We here used sequential window acquisition of all theoretical mass spectra (SWATH) acquisition as the DIA approach and compared to the traditional data-dependent acquisition (DDA) for validation. The first showcase of our MS2Dec deconvolution is a human plasma sample with hydrophilic interaction chromatography (Fig. 2 and Online Methods). Two metabolites, metoclopramide and norcocaine, exhibited only 1.8 s difference in their elution-time (at 2.95 and 2.98 min, respectively) and fell within the same 25-Da window of the SWATH acquisition.

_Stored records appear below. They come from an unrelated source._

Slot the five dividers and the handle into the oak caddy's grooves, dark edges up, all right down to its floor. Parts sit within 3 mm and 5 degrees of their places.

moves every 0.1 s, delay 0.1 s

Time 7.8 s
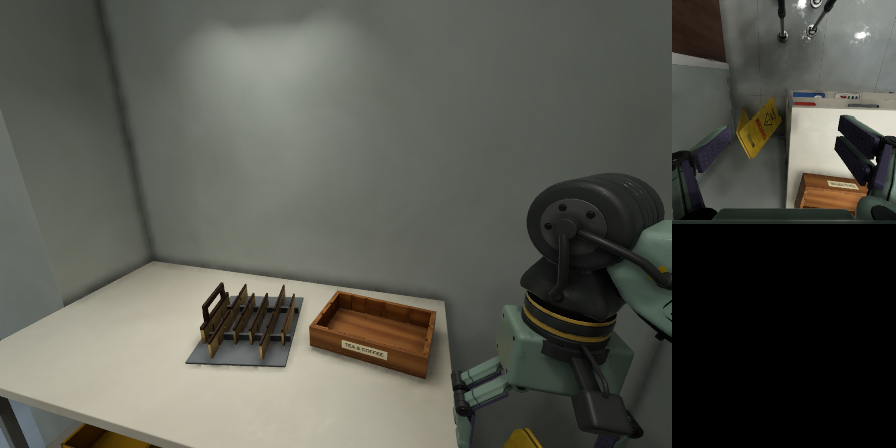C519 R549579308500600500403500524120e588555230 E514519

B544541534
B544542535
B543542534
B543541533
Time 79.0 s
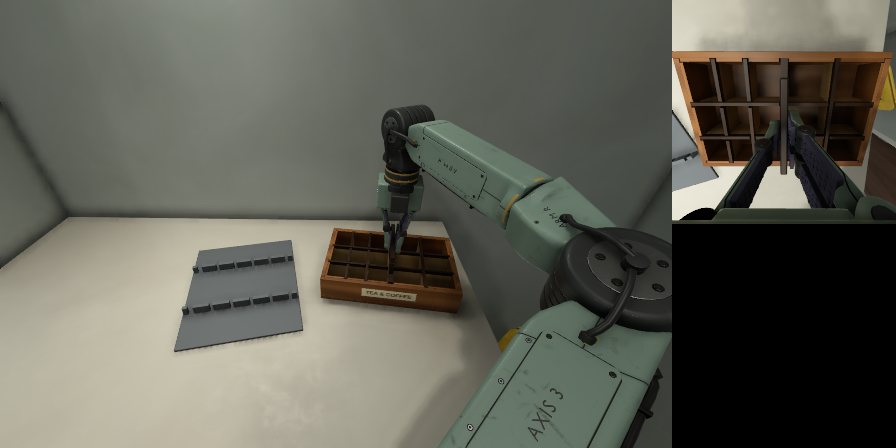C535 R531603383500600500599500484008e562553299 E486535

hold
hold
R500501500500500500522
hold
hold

While the unique MS and abundance of metoclopramide could be marginally confirmed in the raw MS/MS spectrum (similarity score 0.72), the spectrum of norcocaine was thoroughly masked under the peaks from metoclopramide (similarity score 0.48) if no mass spectral deconvolution was applied. In this study, the similarity score was calculated by dot-product scoring method (See Online Methods). The MS-DIAL program extracted the pure MS/MS spectrum of norcocaine (similarity score 0.80), although contamination of higher mass peaks (e.g. m/z 227) was not completely suppressed. The similarity score of metoclopramide was also improved to 0.86 by deconvolution. More examples for the other metabolites are available in Supplementary Fig. 1.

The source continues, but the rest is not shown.